The generic framework of Padó and Lapata [34] treats each sentence as a directed graph, the nodes of which are the words and the edges the dependency relations that hold between them. In (8) below we can see a typical dependency diagram; each arrow starts from a head word and ends on a dependent, whereas the labels denote the specific relationships that hold between the words:

  1. (8)
    figure c

The context of a target word consists of all dependency paths that start from this specific word and end to some other word within a given distance. A valid path should not be cyclic, in order to avoid linguistically meaningless situations such as paths of infinite length or paths consisting of unconnected fragments. Let us see an example for the simple sentence ‘dogs chase cats’, whose dependency relations set is \(\{object(chase,\,cats),\,subject(chase,\,dogs)\}\). The set of paths for the target word ‘dogs’, then, would be \(\{dogs\)\(chase,\,dogs\)\(chase\)\(cats\}\) (note that the direction information is dropped at this point—the paths are treated as undirected in order to catch relationships between e.g. a subject and an object, which otherwise would be impossible). The creation of a vector space involves the following steps:

  1. 1.

    For each target word \(t\), collect all the undirected paths that start from this word. This will be the initial context for \(t\), denoted by \(\Pi _t\).

  2. 2.

    Apply a context selection function \(cont\): \(W \rightarrow 2^{\Pi _t}\) (where \(W\) is the set of all tokens of type \(t\)), which assigns to \(t\) a subset of the initial context. Given a word-window \(k\), for example, this function might be based on the absolute difference between the position of \(t\) and the position of the end word for each path.

  3. 3.

    For every path \(\pi \in cont(t)\), specify a relative importance value by applying a path value function of the form \(v\): \(\Pi \rightarrow \mathbb {R}\).

  4. 4.

    For every \(\pi \in cont(t)\), apply a basis-mapping function \(\mu \): \(\Pi \rightarrow B\), which maps each path \(\pi \) to a specific basis element.

  5. 5.

    Calculate the co-occurrence frequency of \(t\) with a basis element \(b\) by a function \(f\): \(B \times T \rightarrow \mathbb {R}\), defined as:

    $$\begin{aligned} f(b,t) = \sum \limits _{w \in W(t)} \; \sum\limits _{\pi \in cont(w) \wedge \mu (\pi )=b} v(\pi).\end{aligned}$$
    (5)
  6. 6.

    Finally, and in order to remove potential frequency bias due to raw counts, calculate the log-likelihood ratio \(\hbox {G}^2\) [9] for all basis elements.

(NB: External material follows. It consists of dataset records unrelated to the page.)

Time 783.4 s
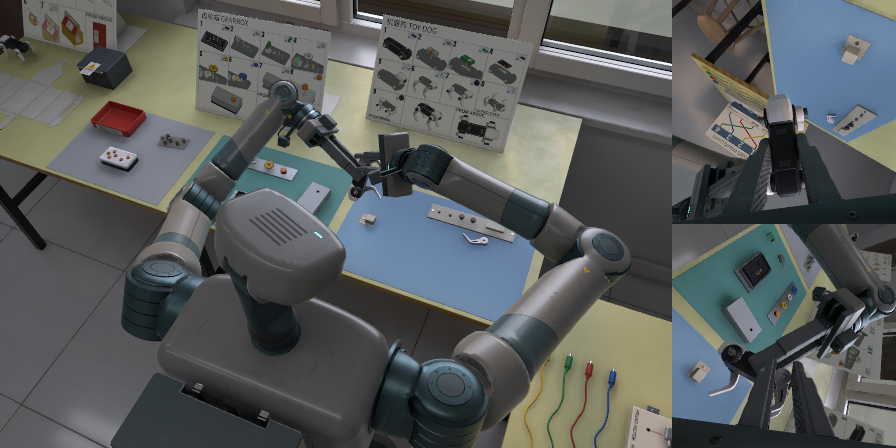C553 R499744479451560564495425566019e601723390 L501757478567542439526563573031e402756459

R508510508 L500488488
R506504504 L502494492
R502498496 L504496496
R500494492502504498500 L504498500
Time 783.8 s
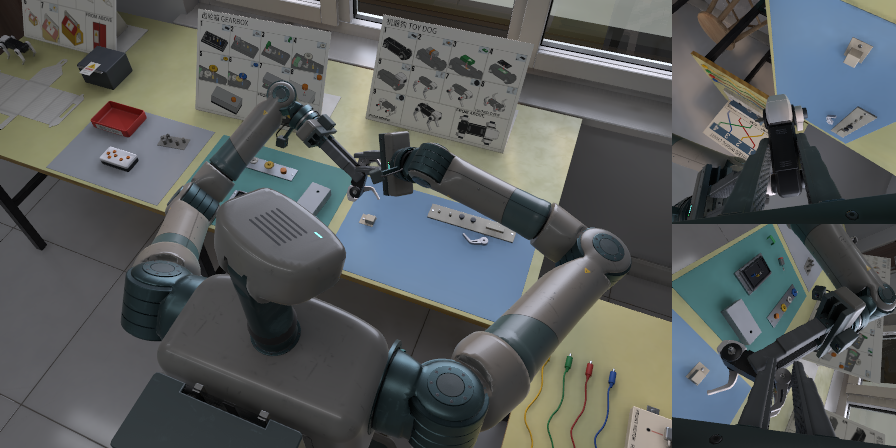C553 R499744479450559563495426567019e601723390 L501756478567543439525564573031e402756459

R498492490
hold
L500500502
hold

An appealing future of this framework is that it is fully parametrized by using different forms of the functions \(cont,\,v\) and \(\mu \). In order to avoid sparsity problems, the authors chose to use for their experiments a fixed basis-mapping function that maps every dependency path to its ending word. This results in a vector space with words as basis elements, quite similar to the word-based setting described in section Forms of Word Spaces. There is, however, the important difference that the inclusion criterion of a word into the context of another word is not simply the co-occurrence of the two words within a given window, but the fact that they are related through some dependency path. The authors experimented with various similarity measures and different forms of the functions \(cont\) and \(v\), producing similarity scores for the well-known benchmark dataset of Rubenstein and Goodenough [38]. This dataset consists of 65 pairs of nouns; the task is to estimate the similarity between the two nouns of each pair and compare the results with a gold reference prepared by human annotators. Their best results (expressed as the Pearson correlation of model scores with human scores) came from the information-theoretic similarity measure of Lin [25], a context selection function that retains paths with length \(\le \)3, and a simple path value function that assigns 1 to paths of length 1 (since these paths correspond to the most direct and strong dependencies), and fractions to longer paths. More formally, the best-performing model has the following form (including the selected basis mapping function):

$$\begin{aligned} cont(t) = \{ \pi \in \Pi _t |\Vert \pi \Vert \le 3 \},v(\pi ) = \frac{1}{\Vert \pi \Vert },\,\mu (\pi ) = end(\pi ) \end{aligned}$$
(6)

where \(end(\pi )\) denotes the ending word of path \(\pi \).

From Words to Sentence

Distributional models of meaning have been widely studied and successfully applied on a variety of language tasks, especially during the last decade with the availability of large-scale corpora, like Gigaword [15] and ukWaC [11], which provide a reliable resource for training the vector spaces. For example, Landauer and Dumais [24] use vector space models in order to model and reason about human learning rates in language; Schütze [40] performs word sense induction and disambiguation; Curran [8] shows how distributional models can be applied to automatic thesaurus extraction and Manning et al. [28] discuss possible applications in the context of information retrieval.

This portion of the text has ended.